As a multi-sport athlete growing up, Allison Rebello loved being part of a team. Today, living with metastatic breast cancer (MBC), she credits three teams for helping her stay active and optimistic in the face of an incurable but treatable disease.
Rebello’s care team at Susan F. Smith Center for Women’s Cancers at Dana-Farber/Brigham and Women’s Cancer Center (DF/BWCC), led by oncologist Nancy Lin, MD, provides her with personalized clinical therapy based on the latest research advances. Rebello, 45, also regularly swaps stories and advice with other women in EMBRACing Young and Strong, a community of younger MBC patients treated within the Susan F. Smith Center.
And, when she feels up to it, Rebello heads to the water and joins her teammates on the Paradise City Dragon Boat paddling squad, all of them also connected to cancer as survivors or supporters. Because metastatic breast cancer — also known as advanced or stage IV breast cancer — is so challenging a diagnosis, such camaraderie has proven vital for her.
“Allison’s experience exemplifies the importance of human connection,” says Lin, director of the Metastatic Breast Cancer Program at the Susan F. Smith Center. “She has found communities who understand first-hand what she is going through, and can both give and receive support.”
Just 36 when she felt a lump on her right breast in September 2011, Rebello was told by a primary care physician that it would “probably be nothing.” Her first-ever mammogram, however, revealed she in fact had invasive ductal breast cancer in her right breast. After heading to DF/BWCC for further tests, Rebello learned she also had cancer in her left breast.
Under Lin’s care at the Susan F. Smith Center, Rebello underwent a right-breast mastectomy and reconstruction, as well as a left-breast lumpectomy and radiation. Because Rebello lived and worked in western Massachusetts, far from Boston and DF/BWCC, Lin coordinated with a radiation oncologist in that region so Rebello could have her six weeks of daily radiation treatments close to home.
“Dr. Lin and her team have been amazing from the beginning,” says Rebello. “They were understanding of my situation as a younger patient who still wanted to work and live life fully, and they did what was necessary to make that possible.”
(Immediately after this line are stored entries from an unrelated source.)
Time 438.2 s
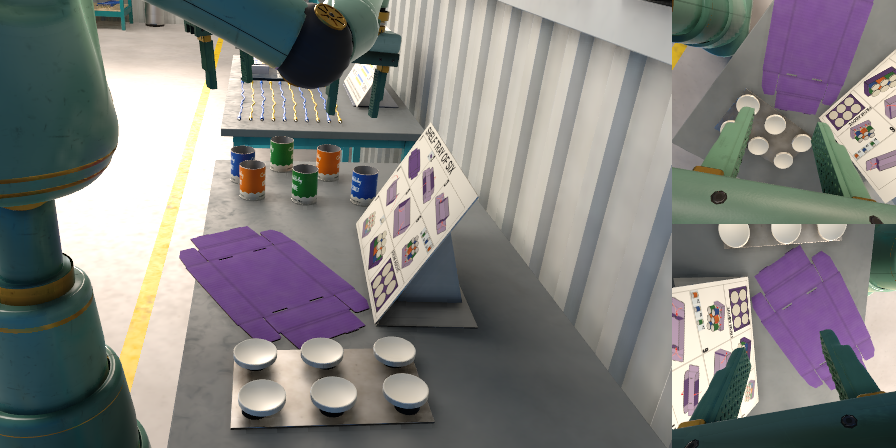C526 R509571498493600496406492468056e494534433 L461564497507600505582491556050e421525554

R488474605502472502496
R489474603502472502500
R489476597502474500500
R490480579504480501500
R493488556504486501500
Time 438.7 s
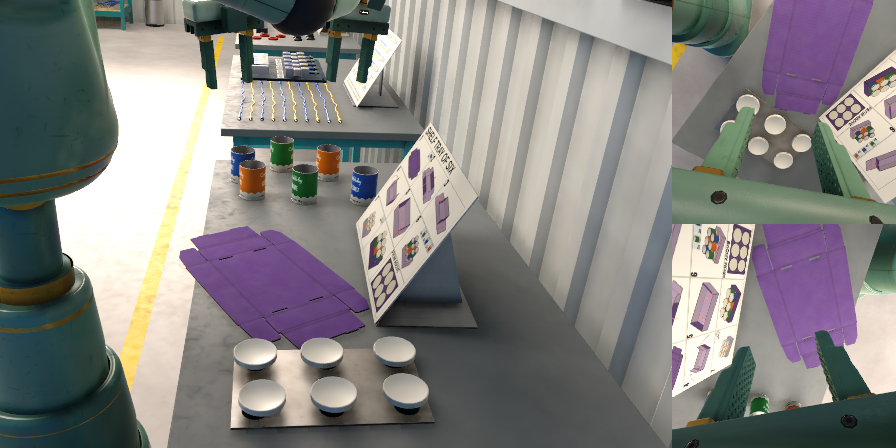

A few years later, in 2015, Rebello joined the newly-formed Paradise City Dragon Boat team. Dragon boats are long, fiberglass canoes that feature dragon heads and tails at their front and rear. Each is powered by 20 paddlers, a drummer, and a steer, and training and racing them with others touched by cancer was a transformative experience for Rebello. “On the water,” she says, “we are in total synchronicity.”
Betsy Powell, who coaches the Paradise City team, credits Rebello for helping it flourish.
“She was a team captain and at the heart of growing the Paradise City Dragons into who we are: a group of cancer survivors and supporters who bring their full spirit to the sport and, more importantly, to being positive, supportive teammates for each other,” Powell says.
For seven-and-one-half years Rebello was cancer-free. Then, in early 2019, she slipped on some ice, caught herself from falling, and heard a snap in her neck. She initially thought it was whiplash, but a CT scan on March 6, 2019 revealed a fractured vertebra — and what appeared to be cancer.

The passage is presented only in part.